This allows multi-module / incremental compilation environments to have unique global CUDA constructor and destructor function names.
This feature is necessary for the cling (https://github.com/root-project/cling), which based on the clang. Cling is a C++-Interpreter (technically, it is a JIT with an interactive frontend – the using is really similar to the python interpreter) , which is developed by a team of the CERN. I want to add a new feature, which allows to interpreter CUDA-code, which is written with the Runtime-API.
This request address the follow problem. Compiling a cuda program with clang generates one llvm module per TU. Every llvm module has a cuda ctor and dtor (if a cuda fatbinary exist), with at least a function call to register the fatbinary. The ctor/dtor can also include function calls to register global functions and variables at runtime, depending on user's code.
In cling, we do not have finalized TU and instead it can be extended. The TU is extended with llvm modules as long as the governing cling instance is running.

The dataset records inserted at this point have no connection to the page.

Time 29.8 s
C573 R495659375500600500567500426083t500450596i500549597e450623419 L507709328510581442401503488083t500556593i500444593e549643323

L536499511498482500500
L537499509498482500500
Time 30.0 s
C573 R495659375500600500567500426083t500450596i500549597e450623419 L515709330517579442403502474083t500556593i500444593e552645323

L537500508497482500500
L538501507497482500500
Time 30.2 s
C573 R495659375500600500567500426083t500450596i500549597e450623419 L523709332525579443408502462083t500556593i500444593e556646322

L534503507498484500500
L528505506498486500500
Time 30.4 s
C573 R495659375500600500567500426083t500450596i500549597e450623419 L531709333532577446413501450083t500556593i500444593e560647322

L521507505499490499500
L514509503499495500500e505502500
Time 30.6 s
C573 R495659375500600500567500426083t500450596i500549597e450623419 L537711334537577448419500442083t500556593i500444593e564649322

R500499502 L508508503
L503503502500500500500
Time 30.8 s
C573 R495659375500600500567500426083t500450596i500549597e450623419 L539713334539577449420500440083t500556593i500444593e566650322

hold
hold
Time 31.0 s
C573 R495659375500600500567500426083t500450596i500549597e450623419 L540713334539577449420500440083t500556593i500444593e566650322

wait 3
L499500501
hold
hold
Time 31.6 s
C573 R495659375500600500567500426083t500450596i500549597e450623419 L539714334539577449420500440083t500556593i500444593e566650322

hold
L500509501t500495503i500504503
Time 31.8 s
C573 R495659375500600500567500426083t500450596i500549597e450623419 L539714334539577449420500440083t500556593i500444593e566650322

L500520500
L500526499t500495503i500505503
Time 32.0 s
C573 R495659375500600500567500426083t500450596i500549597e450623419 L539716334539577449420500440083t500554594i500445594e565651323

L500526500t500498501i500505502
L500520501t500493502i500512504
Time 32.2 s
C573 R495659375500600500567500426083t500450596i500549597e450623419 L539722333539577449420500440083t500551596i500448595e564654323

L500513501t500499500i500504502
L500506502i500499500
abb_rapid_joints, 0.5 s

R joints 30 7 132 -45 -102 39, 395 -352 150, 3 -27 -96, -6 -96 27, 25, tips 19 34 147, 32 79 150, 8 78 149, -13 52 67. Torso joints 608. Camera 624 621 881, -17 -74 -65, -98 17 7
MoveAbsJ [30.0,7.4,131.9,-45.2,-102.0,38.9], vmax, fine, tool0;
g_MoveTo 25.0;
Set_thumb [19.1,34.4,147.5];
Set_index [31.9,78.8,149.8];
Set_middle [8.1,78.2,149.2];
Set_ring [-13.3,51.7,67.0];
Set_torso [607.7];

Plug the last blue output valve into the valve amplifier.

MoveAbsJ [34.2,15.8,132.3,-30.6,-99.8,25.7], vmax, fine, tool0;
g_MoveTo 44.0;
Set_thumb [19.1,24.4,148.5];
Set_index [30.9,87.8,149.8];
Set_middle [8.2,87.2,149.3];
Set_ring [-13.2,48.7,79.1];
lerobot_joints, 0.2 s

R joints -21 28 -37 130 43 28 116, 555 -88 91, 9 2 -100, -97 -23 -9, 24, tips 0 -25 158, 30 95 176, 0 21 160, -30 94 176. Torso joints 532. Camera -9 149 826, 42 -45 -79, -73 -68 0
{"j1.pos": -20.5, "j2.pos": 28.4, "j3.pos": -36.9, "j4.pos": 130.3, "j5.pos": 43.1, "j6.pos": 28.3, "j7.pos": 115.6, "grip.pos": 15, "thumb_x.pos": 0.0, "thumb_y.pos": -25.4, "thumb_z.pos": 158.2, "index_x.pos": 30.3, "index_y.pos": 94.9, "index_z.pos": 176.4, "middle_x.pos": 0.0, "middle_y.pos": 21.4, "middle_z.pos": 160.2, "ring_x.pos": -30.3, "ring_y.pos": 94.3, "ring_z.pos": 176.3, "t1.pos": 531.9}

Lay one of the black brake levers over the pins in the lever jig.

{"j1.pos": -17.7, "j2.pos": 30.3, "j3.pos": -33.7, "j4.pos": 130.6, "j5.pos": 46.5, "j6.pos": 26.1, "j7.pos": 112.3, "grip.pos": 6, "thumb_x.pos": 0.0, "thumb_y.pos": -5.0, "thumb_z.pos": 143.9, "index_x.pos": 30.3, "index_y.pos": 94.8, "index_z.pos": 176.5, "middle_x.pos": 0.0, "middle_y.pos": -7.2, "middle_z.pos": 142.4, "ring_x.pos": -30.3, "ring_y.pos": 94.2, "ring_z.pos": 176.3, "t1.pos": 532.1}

As we type a new line of code we generate a new llvm module which is added to the TU. Cling detects functions by the name. If the name (symbol) already exists it uses the existing translation. Otherwise it translates the function on first use (but it never translates twice).
If we iteratively (and iteractively) add new CUDA code to a governing cling instance, we have more than one cuda *module* ctor/dtor per TU. But the problem is that the *content* of every ctor/dtor function can be different. Unfurtunately we can not differenciate them by symbol name yet, since they all get the same name. So Cling will always use the translation of the first module.
In order to solve this problem, I added the module name (which is unique in cling) as a suffix to the cuda ctor/dtor function name as “_<ModuleName>” . For clang the ModuleName is by default the name of the input file – as in D34059 we escape its name for sanity. This means symbols will change with this patch (are ABI incompatible with previous releases). This solution is identical to the patch in https://reviews.llvm.org/D34059 – I just removed the file ending for brevity from the symbols.
Just for reference, a prototype of our CUDA JIT is available under:
https://github.com/SimeonEhrig/CUDA-Runtime-Interpreter
In addition to that prototype, we added the functionality to cling itself and this is the only additional clang patch we need.
https://github.com/SimeonEhrig/cling/tree/cudaDeviceSide
Please explain in the comment *why* you're doing this. It's just for debugging, right? So that it's known which object file the constructor function comes from.